After a hearing, the ALJ concluded Rael was not disabled. The ALJ found that Rael’s degenerative disc disease of the lumbar spine was a severe impairment, but that he retained the residual functional capacity (RFC) to perform light work, 2 *693 with the non-exertional limitation of only occasionally performing postural activities (balancing, stooping, climbing, kneeling, crouching). The ALJ determined, based on the record, testimony from a vocational expert, and the RFC determination, that Rael could return to his past work as a bank teller. The ALJ also determined that Rael could do other sedentary jobs that exist in significant numbers in the national economy. See Lax, 489 F.3d at 1084 (describing the five-step evaluation process used to assess social security claims). Thus, the ALJ found Rael wasn’t disabled. The Appeals Council denied review, and the district court (a magistrate judge presiding by consent of the parties) affirmed the denial of benefits.

DISCUSSION

In this appeal from that denial, Rael doesn’t dispute the ALJ’s finding that he has the exertional ability to perform light work—a finding supported by medical evidence from Hodge, Rusin, and Ketelhohn. Rather, he disputes only the ALJ’s non-exertional findings that Rael could occasionally perform postural activities and had no limitation on his ability to reach. As noted, these determinations are consistent with the opinions of both Hodge and. Ketel-hohn that Rael could occasionally perform postural activities and had no reaching limitation. Only Rusin opined that Rael could rarely perform postural limitations and could only occasionally reach. Nevertheless, Rael argues on appeal that the ALJ failed to explain why he discounted Rusin’s postural and reaching limitations, violating the applicable ruling requiring that “[i]f the RFC assessment conflicts with an opinion from a medical source, the adjudicator must explain why the opinion was not adopted.” SSR 96-8p, 1996 WL 374184, at *7 (July 2, 1996).

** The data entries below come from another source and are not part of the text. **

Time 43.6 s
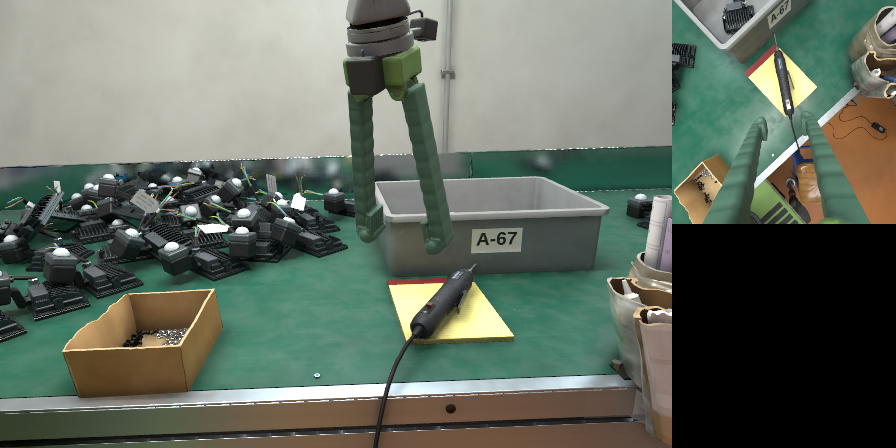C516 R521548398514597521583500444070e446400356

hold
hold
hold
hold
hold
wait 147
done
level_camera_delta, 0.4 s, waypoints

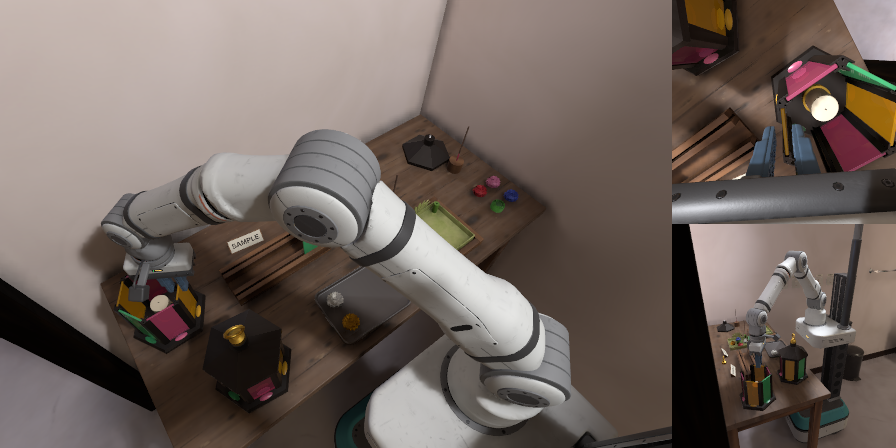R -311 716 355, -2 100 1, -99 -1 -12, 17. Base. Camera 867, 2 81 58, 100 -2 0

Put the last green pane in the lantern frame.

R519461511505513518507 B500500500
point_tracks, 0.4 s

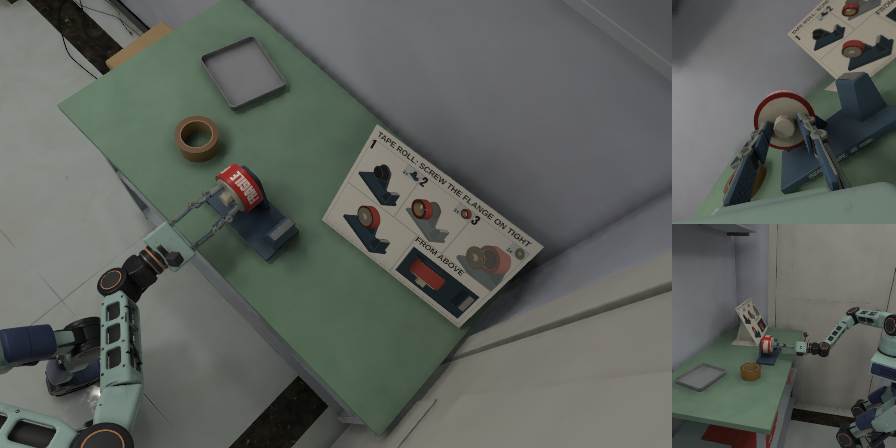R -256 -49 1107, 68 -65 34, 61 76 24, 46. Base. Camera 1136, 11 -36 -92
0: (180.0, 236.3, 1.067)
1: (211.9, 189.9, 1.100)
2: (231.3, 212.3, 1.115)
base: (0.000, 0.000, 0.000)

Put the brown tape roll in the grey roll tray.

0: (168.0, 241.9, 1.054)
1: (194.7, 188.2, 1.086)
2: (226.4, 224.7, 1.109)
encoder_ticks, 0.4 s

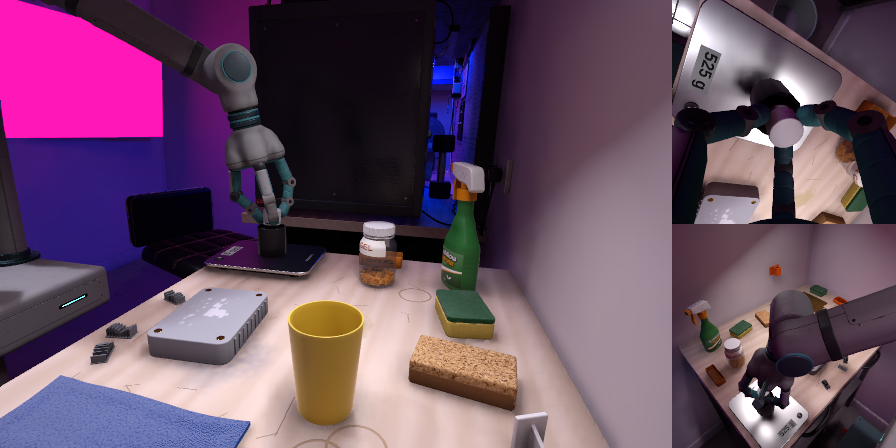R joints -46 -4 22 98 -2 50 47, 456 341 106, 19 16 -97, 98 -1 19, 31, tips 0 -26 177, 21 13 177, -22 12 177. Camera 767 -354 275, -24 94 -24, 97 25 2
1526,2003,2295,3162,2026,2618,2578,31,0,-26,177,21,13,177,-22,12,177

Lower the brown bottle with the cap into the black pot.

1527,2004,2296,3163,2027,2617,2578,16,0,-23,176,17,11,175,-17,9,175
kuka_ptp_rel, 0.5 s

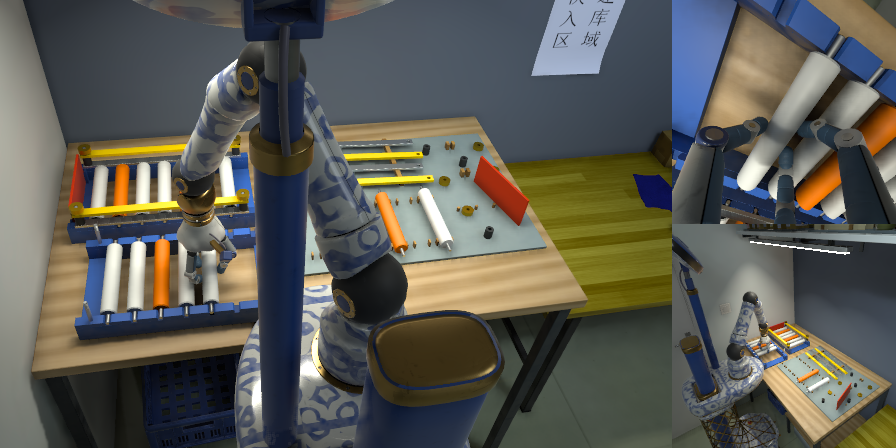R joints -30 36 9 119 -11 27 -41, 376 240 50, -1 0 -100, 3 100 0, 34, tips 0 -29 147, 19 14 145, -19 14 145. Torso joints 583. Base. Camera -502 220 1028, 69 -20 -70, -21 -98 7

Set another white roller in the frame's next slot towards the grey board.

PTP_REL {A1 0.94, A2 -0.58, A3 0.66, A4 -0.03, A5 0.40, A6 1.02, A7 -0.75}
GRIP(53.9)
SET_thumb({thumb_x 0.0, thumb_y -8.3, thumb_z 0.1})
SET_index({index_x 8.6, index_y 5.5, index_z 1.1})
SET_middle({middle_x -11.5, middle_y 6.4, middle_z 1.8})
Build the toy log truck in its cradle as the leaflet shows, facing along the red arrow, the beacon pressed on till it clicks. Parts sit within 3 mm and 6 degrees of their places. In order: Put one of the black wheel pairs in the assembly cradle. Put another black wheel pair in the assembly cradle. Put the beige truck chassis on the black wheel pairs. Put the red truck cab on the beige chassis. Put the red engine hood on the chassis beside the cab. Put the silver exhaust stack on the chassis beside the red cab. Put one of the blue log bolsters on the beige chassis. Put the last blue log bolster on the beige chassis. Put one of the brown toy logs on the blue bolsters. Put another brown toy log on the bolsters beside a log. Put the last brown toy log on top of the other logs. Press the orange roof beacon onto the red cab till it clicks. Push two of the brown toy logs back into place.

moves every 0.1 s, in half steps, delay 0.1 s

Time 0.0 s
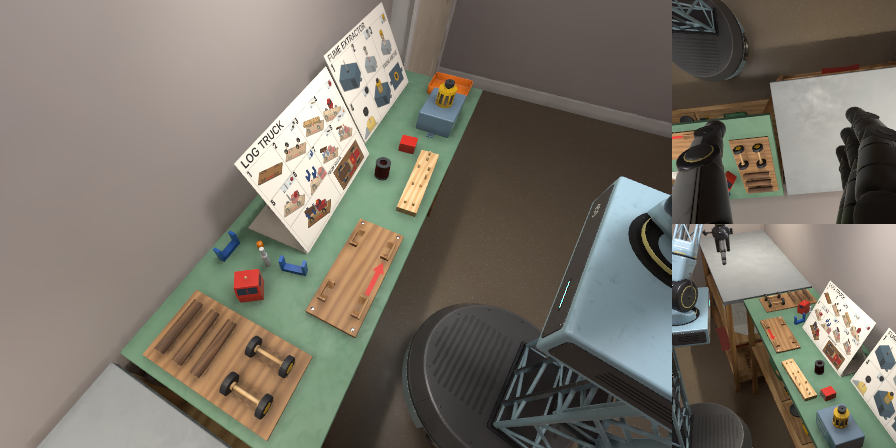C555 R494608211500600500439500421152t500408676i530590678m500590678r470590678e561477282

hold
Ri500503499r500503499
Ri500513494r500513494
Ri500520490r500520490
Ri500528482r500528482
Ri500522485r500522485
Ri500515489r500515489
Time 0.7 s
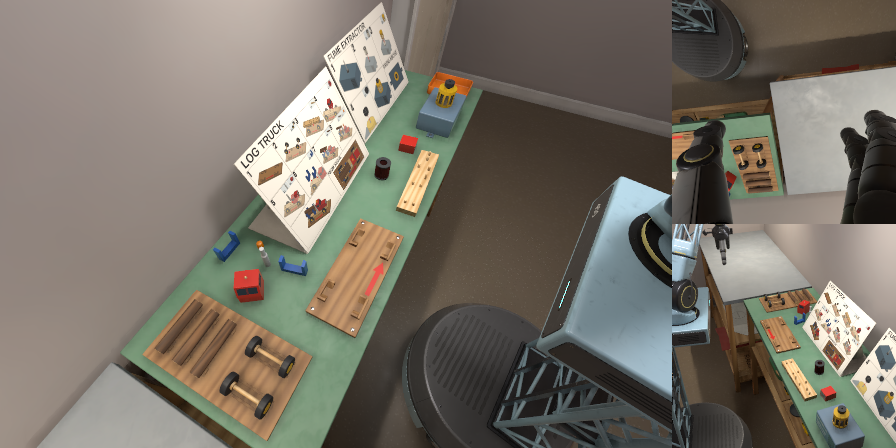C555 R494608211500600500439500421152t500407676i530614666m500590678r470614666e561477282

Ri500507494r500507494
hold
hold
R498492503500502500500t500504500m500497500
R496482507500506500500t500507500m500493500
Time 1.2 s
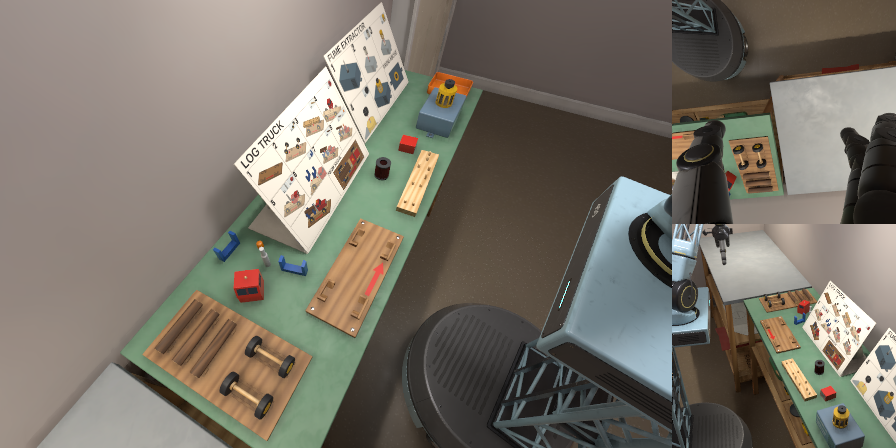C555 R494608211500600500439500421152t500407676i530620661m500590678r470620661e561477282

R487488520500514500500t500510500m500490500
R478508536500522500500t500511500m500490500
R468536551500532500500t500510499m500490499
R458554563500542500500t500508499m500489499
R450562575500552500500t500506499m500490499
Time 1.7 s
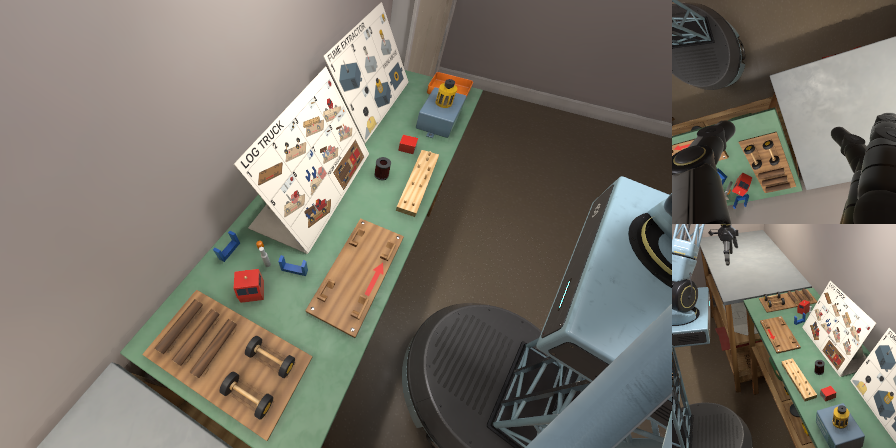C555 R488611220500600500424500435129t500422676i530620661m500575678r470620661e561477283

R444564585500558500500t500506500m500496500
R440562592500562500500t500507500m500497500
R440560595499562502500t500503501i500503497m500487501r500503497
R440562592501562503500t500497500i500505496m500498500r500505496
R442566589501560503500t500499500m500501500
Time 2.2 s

We recently reviewed the considerations an ALJ must give to a treating physician’s opinion in Allman v. Colvin, 813 F.3d 1326, 1332 (10th Cir. 2016). There, we pointed out that an ALJ “must give good reasons for the weight assigned to a treating physician’s opinion,” and “[t]he reasons must be sufficiently specific to make clear to any subsequent reviewers the weight the [ALJ] gave to the treating source’s medical opinion and the reason for that weight.” Id. (ellipses, citation and internal quotation marks omitted).